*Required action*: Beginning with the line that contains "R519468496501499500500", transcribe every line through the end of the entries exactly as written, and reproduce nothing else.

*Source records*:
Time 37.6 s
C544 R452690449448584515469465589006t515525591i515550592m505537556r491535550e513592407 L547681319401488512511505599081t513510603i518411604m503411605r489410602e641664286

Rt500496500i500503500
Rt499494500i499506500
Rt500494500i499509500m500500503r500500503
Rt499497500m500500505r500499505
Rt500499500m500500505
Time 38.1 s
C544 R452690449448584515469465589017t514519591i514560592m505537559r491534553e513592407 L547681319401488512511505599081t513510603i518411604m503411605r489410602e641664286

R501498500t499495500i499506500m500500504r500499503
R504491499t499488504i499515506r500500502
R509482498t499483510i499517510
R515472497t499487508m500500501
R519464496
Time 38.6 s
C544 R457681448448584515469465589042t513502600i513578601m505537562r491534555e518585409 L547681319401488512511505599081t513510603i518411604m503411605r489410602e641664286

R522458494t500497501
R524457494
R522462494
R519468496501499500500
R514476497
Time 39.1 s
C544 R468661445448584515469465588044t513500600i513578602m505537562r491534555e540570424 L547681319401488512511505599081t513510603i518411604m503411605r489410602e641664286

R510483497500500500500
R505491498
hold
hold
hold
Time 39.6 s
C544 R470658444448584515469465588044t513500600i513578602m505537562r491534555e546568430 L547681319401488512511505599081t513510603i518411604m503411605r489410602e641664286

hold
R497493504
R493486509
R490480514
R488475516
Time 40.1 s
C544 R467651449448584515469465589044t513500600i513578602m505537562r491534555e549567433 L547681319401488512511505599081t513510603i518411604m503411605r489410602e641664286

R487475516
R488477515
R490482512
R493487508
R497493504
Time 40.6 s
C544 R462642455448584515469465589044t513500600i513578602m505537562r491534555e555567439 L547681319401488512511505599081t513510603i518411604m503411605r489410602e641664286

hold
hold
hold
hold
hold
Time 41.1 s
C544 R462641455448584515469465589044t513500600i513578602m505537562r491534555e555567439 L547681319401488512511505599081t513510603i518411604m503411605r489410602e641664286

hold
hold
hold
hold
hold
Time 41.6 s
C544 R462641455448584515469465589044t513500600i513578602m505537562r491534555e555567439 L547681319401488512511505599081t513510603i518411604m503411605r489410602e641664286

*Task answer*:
R519468496501499500500
R514476497
Time 39.1 s
C544 R468661445448584515469465588044t513500600i513578602m505537562r491534555e540570424 L547681319401488512511505599081t513510603i518411604m503411605r489410602e641664286

R510483497500500500500
R505491498
hold
hold
hold
Time 39.6 s
C544 R470658444448584515469465588044t513500600i513578602m505537562r491534555e546568430 L547681319401488512511505599081t513510603i518411604m503411605r489410602e641664286

hold
R497493504
R493486509
R490480514
R488475516
Time 40.1 s
C544 R467651449448584515469465589044t513500600i513578602m505537562r491534555e549567433 L547681319401488512511505599081t513510603i518411604m503411605r489410602e641664286

R487475516
R488477515
R490482512
R493487508
R497493504
Time 40.6 s
C544 R462642455448584515469465589044t513500600i513578602m505537562r491534555e555567439 L547681319401488512511505599081t513510603i518411604m503411605r489410602e641664286

hold
hold
hold
hold
hold
Time 41.1 s
C544 R462641455448584515469465589044t513500600i513578602m505537562r491534555e555567439 L547681319401488512511505599081t513510603i518411604m503411605r489410602e641664286

hold
hold
hold
hold
hold
Time 41.6 s
C544 R462641455448584515469465589044t513500600i513578602m505537562r491534555e555567439 L547681319401488512511505599081t513510603i518411604m503411605r489410602e641664286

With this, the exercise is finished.